I never saw us as reacting to the same pressures, home life, growing up, and wondering why we’re not allowed in the bad kid’s house. I was eleven. And so I thought she was standing between me and looking cool. I thought everything was about me. And I regret that I was hostile and judgmental when I could have been understanding. But I looked cool. Very, very cool.

The thing of it is how it shaped me, this feeling I had, standing next to someone who made me feel damaged. She was what smart looked like. She was who you had to be to deserve praise from teachers, parents, and everyone who mattered. And because we were salt-and-pepper-shakered together so young, I didn’t know anything else but that I was the other one, the one who got in trouble, the undeserving one. And I formed my identity around this. I had to act like it didn’t hurt, it didn’t matter, like being smart and good wasn’t a thing I cared about, and basking in the warm glow of approval wasn’t what I craved. Those were her things, her world, and I didn’t fit in it any more than I fit in her jeans.

So I became gregarious and noisy, and I hid inside books. I overcompensated socially. I didn’t see success as possible, so I focused on being liked. These things served me as far as defense mechanisms go. If you’re not making jokes through uncomfortable situations, what are you even doing?

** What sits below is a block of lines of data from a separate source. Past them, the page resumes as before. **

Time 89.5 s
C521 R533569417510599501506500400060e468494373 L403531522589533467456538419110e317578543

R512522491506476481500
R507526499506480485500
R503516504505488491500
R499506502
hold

Writing was an outlet for the frustration I tried to articulate with the vocabulary I built through reading. My creativity may have been the reservoir my failed intelligence wandered over to when it got bruised by medium-sized grades or an hour watching my fat body in a leotard next to all the skinny ones in the mirror at dance class. I played piano and sang in the church choir. The same teachers who were dismissive and apathetic toward me as a student noticed me in school plays.

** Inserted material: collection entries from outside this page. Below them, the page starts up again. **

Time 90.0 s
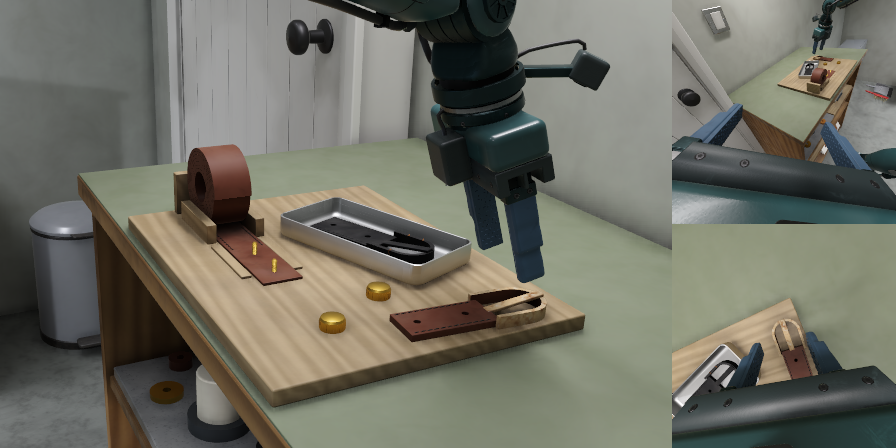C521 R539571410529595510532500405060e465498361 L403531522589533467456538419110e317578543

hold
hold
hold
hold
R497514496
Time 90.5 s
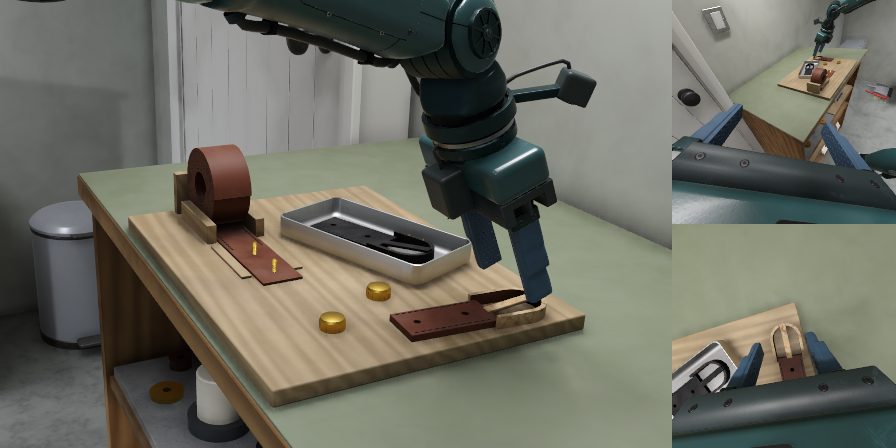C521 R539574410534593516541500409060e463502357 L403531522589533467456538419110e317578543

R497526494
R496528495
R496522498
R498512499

I have always felt pulled to the arts. But I wonder, would I have jumped so fully into that world if I had not felt so completely cast out of academia, traditional prettiness, and behavioral lady-like-ness because I lived around the corner from a perfect girl when I was four years old and became a bookend? And would my friend have been organically perfect if she had not lived in the chill of her parents’ marriage, a house with perpetually drawn curtains and dinners in silence? Did she hide in schoolwork as I did in books? Would she have forgotten homework, gotten in trouble, and smoked heartily in the woods with me that day if she had the freedom to be who she was and not who she had to be to survive?

I feel bad for us both, we were just eleven for god’s sake. And I guess this is the story of us all, navigating what we were given, what we are stuck with, and how we figure it out. Maybe that’s why we go to the woods and smoke in the first place.